2 Constructing the tree
Here is an example undo tree and the corresponding undo list. The undo list can be viewed as “wrapping around” the tree. To “construct” the tree out of the undo list, we need to know:
- Which node to show. In the list, node 5 and 6 are duplicates of earlier nodes and don’t need to appear in the tree.
- Establish parent-child relationships between nodes. Starting with node 0, it needs to know node 1 is its child, node 1 needs to know 2 is its child, and so on.
Both are easy to figure out with the help of
undo-equvi-table
: For a modification m
(the modification that creates buffer state m), if it
is an ordinary change, buffer state m must be a child
of m-1; if m is an undo change, then buffer
state m must be equivalent to a previous node, say,
n. m equivalent to n means 1) we don’t
draw m in the tree, only n, and 2) children of
m are children of n.
In this example, 2 is an ordinary modification, so 2 is a child of 1. 6 is an undo modification and is equivalent to 2, so we don’t draw 6, only 2; and 6’s child, 7, becomes 2’s child.
So it turns out that constructing the tree is simple: we
first go over buffer-undo-list
to generate a
list of modifications. Then we go over the modification list,
identify equivalent nodes and establish parent-child
relationships. In the end, we can draw out the tree starting
from the first node, either depth-first or breadth-first.
3 Moving around the tree
Drawing out the tree is only half the story, the undo tree isn’t of any use if we can’t go back and forth in time by moving around on the tree. Say we are at node m and want to move to node n. What should Emacs do to bring us back?
My immediate thought is to just repeatedly call
undo
until we are at node n. It works,
but only within 10 yards: simple movements could easily
explode the undo list. For example, suppose we are at node 1
and move back to node 0, what happens to the undo list?
We need to undo from 9 all the way back to 0, going back and forth between 1 and 3. Worse, if we now want to go from 0 to 1, we need to undo from 18 to 1. The undo list doubles every time we move back and forth between 0 and 1.

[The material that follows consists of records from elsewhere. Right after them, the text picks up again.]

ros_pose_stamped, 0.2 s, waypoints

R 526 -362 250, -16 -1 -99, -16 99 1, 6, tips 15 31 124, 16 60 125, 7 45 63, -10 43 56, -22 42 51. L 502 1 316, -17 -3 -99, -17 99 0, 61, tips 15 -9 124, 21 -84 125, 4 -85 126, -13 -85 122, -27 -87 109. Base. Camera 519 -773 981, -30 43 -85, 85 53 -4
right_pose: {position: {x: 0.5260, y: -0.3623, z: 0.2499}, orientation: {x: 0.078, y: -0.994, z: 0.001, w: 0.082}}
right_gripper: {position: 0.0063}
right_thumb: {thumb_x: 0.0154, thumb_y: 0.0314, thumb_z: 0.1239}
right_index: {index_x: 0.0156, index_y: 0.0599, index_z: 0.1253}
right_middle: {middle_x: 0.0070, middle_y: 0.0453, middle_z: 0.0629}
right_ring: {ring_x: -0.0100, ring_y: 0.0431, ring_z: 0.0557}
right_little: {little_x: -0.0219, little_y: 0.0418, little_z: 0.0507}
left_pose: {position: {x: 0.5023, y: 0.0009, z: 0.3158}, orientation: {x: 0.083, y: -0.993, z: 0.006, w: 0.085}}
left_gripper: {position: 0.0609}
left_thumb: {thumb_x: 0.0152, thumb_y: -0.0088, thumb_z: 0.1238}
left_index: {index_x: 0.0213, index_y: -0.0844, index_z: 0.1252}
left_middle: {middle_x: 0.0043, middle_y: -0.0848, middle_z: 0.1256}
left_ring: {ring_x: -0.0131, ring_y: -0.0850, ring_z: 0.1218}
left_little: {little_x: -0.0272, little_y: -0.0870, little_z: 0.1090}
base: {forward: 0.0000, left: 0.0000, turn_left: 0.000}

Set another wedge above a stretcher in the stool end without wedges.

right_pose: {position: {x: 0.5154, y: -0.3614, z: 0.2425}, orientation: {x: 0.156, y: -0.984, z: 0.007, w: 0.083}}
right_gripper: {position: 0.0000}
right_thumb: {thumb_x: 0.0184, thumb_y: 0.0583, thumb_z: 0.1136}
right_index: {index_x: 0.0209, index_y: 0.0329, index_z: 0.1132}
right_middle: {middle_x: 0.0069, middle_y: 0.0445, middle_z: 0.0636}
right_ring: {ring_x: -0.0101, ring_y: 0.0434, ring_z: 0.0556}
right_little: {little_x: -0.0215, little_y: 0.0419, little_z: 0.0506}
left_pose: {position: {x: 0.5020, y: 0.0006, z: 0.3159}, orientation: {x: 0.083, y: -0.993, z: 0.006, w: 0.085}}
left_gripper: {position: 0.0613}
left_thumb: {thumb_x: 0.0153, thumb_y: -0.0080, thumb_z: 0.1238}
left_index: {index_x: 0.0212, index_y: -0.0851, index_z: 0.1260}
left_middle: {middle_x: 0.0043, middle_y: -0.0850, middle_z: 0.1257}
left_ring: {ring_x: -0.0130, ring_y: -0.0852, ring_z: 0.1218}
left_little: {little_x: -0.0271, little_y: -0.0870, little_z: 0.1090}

Hmm, if we are in an undo chain, undoing from 1 to 0 would
be so much easier: pending-undo-list
would point
at 1 (instead of 9), and we simply undo modification 1. Why
don’t we just do that, regardless of whether we are in an
undo chain? During chained undo, undo
pops
modifications from pending-undo-list
and feeds
them into primitive-undo
. We can similarly find
the modification between 0 and 1 and just feed it to
primitive-undo
.
Let’s look at it more closely. If I want to go from buffer
state 1 to 2, how do I find a list of modifications to feed
to primitive-undo
? We can feed it modification 5
to go 5–4, or modification 9 to go 9–8, both of them move us
back to the buffer state at node 2. Or we can even go
9–8–7–6–5–4, or 5–4–3–2.
So, to find a valid “route” from m to n, it
needs to satisfy: 1) the start is equivalent to m and
the destination is equivalent to n, and 2) the start
is older than the destination, i.e., start >
end, because primitive-undo
can only take
us backwards in the undo list. Once we found all the valid
routes, we pick the shortest one and feed it to
primitive-undo
, teleport!
3.1 A small problem
Even though we can move between nodes with minimum steps, it is still possible to extend the undo list indefinitely by simply moving around. For example, jiggling between nodes 0 and 1 in this tree keeps growing the undo list.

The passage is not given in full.